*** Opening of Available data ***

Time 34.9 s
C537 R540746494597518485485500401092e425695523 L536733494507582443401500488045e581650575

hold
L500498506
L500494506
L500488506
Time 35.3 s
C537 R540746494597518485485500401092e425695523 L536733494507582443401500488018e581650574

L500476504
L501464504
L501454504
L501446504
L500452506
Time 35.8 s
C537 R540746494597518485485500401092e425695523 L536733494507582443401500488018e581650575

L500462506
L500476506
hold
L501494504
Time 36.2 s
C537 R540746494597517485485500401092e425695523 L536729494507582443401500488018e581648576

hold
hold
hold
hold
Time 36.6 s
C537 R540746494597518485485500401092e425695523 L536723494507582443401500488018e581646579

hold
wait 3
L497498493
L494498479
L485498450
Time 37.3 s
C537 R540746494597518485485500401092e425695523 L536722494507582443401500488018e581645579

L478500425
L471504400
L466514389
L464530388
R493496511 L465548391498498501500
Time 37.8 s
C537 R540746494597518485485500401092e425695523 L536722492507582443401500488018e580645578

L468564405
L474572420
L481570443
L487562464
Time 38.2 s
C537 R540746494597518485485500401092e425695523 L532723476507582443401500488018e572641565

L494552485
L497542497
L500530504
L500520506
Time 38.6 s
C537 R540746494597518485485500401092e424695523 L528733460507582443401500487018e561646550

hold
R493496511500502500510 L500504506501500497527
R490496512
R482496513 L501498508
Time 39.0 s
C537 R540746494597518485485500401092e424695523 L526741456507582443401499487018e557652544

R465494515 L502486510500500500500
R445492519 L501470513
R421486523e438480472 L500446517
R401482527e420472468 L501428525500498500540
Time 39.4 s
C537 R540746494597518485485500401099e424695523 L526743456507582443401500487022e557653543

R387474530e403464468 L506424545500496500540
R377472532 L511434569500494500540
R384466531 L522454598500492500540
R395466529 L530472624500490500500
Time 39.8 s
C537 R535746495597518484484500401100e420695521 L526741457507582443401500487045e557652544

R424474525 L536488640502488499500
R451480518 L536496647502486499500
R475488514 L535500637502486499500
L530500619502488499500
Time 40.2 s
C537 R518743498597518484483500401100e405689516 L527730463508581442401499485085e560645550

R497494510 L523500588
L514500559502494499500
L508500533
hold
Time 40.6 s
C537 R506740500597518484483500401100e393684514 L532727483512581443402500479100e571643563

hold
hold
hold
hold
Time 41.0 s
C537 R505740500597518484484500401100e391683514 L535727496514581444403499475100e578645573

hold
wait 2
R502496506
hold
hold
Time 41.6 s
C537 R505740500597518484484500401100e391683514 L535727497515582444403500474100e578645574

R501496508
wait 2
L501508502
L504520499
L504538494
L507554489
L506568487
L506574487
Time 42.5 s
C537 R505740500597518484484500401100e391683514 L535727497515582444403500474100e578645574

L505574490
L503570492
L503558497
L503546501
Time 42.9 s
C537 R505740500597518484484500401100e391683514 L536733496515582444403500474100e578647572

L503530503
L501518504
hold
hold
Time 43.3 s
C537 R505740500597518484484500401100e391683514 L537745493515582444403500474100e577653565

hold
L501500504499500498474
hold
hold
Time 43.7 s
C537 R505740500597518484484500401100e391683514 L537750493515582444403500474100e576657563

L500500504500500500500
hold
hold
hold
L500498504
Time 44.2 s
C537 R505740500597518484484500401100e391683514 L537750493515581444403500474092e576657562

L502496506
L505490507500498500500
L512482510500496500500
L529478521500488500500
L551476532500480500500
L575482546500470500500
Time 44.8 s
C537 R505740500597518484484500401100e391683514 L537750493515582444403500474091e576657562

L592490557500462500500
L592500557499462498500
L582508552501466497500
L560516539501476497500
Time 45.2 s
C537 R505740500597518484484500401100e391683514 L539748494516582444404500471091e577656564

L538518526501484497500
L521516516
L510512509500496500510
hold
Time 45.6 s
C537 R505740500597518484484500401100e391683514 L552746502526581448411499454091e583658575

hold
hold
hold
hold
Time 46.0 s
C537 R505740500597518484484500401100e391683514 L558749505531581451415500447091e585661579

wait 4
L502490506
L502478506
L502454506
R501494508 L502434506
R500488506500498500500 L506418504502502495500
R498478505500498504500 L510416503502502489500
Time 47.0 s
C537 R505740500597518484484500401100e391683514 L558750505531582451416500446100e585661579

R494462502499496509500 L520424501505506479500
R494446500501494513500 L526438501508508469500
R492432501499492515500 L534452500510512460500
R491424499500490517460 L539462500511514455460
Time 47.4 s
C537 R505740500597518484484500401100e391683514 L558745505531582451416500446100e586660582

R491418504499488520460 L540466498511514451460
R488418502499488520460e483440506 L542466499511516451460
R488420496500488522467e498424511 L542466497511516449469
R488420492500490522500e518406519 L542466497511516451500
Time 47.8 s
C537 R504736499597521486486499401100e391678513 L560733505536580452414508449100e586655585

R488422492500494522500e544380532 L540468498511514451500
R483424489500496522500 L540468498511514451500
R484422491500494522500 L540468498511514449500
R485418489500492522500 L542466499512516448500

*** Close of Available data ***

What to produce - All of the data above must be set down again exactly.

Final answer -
Time 34.9 s
C537 R540746494597518485485500401092e425695523 L536733494507582443401500488045e581650575

hold
L500498506
L500494506
L500488506
Time 35.3 s
C537 R540746494597518485485500401092e425695523 L536733494507582443401500488018e581650574

L500476504
L501464504
L501454504
L501446504
L500452506
Time 35.8 s
C537 R540746494597518485485500401092e425695523 L536733494507582443401500488018e581650575

L500462506
L500476506
hold
L501494504
Time 36.2 s
C537 R540746494597517485485500401092e425695523 L536729494507582443401500488018e581648576

hold
hold
hold
hold
Time 36.6 s
C537 R540746494597518485485500401092e425695523 L536723494507582443401500488018e581646579

hold
wait 3
L497498493
L494498479
L485498450
Time 37.3 s
C537 R540746494597518485485500401092e425695523 L536722494507582443401500488018e581645579

L478500425
L471504400
L466514389
L464530388
R493496511 L465548391498498501500
Time 37.8 s
C537 R540746494597518485485500401092e425695523 L536722492507582443401500488018e580645578

L468564405
L474572420
L481570443
L487562464
Time 38.2 s
C537 R540746494597518485485500401092e425695523 L532723476507582443401500488018e572641565

L494552485
L497542497
L500530504
L500520506
Time 38.6 s
C537 R540746494597518485485500401092e424695523 L528733460507582443401500487018e561646550

hold
R493496511500502500510 L500504506501500497527
R490496512
R482496513 L501498508
Time 39.0 s
C537 R540746494597518485485500401092e424695523 L526741456507582443401499487018e557652544

R465494515 L502486510500500500500
R445492519 L501470513
R421486523e438480472 L500446517
R401482527e420472468 L501428525500498500540
Time 39.4 s
C537 R540746494597518485485500401099e424695523 L526743456507582443401500487022e557653543

R387474530e403464468 L506424545500496500540
R377472532 L511434569500494500540
R384466531 L522454598500492500540
R395466529 L530472624500490500500
Time 39.8 s
C537 R535746495597518484484500401100e420695521 L526741457507582443401500487045e557652544

R424474525 L536488640502488499500
R451480518 L536496647502486499500
R475488514 L535500637502486499500
L530500619502488499500
Time 40.2 s
C537 R518743498597518484483500401100e405689516 L527730463508581442401499485085e560645550

R497494510 L523500588
L514500559502494499500
L508500533
hold
Time 40.6 s
C537 R506740500597518484483500401100e393684514 L532727483512581443402500479100e571643563

hold
hold
hold
hold
Time 41.0 s
C537 R505740500597518484484500401100e391683514 L535727496514581444403499475100e578645573

hold
wait 2
R502496506
hold
hold
Time 41.6 s
C537 R505740500597518484484500401100e391683514 L535727497515582444403500474100e578645574

R501496508
wait 2
L501508502
L504520499
L504538494
L507554489
L506568487
L506574487
Time 42.5 s
C537 R505740500597518484484500401100e391683514 L535727497515582444403500474100e578645574

L505574490
L503570492
L503558497
L503546501
Time 42.9 s
C537 R505740500597518484484500401100e391683514 L536733496515582444403500474100e578647572

L503530503
L501518504
hold
hold
Time 43.3 s
C537 R505740500597518484484500401100e391683514 L537745493515582444403500474100e577653565

hold
L501500504499500498474
hold
hold
Time 43.7 s
C537 R505740500597518484484500401100e391683514 L537750493515582444403500474100e576657563

L500500504500500500500
hold
hold
hold
L500498504
Time 44.2 s
C537 R505740500597518484484500401100e391683514 L537750493515581444403500474092e576657562

L502496506
L505490507500498500500
L512482510500496500500
L529478521500488500500
L551476532500480500500
L575482546500470500500
Time 44.8 s
C537 R505740500597518484484500401100e391683514 L537750493515582444403500474091e576657562

L592490557500462500500
L592500557499462498500
L582508552501466497500
L560516539501476497500
Time 45.2 s
C537 R505740500597518484484500401100e391683514 L539748494516582444404500471091e577656564

L538518526501484497500
L521516516
L510512509500496500510
hold
Time 45.6 s
C537 R505740500597518484484500401100e391683514 L552746502526581448411499454091e583658575

hold
hold
hold
hold
Time 46.0 s
C537 R505740500597518484484500401100e391683514 L558749505531581451415500447091e585661579

wait 4
L502490506
L502478506
L502454506
R501494508 L502434506
R500488506500498500500 L506418504502502495500
R498478505500498504500 L510416503502502489500
Time 47.0 s
C537 R505740500597518484484500401100e391683514 L558750505531582451416500446100e585661579

R494462502499496509500 L520424501505506479500
R494446500501494513500 L526438501508508469500
R492432501499492515500 L534452500510512460500
R491424499500490517460 L539462500511514455460
Time 47.4 s
C537 R505740500597518484484500401100e391683514 L558745505531582451416500446100e586660582

R491418504499488520460 L540466498511514451460
R488418502499488520460e483440506 L542466499511516451460
R488420496500488522467e498424511 L542466497511516449469
R488420492500490522500e518406519 L542466497511516451500
Time 47.8 s
C537 R504736499597521486486499401100e391678513 L560733505536580452414508449100e586655585

R488422492500494522500e544380532 L540468498511514451500
R483424489500496522500 L540468498511514451500
R484422491500494522500 L540468498511514449500
R485418489500492522500 L542466499512516448500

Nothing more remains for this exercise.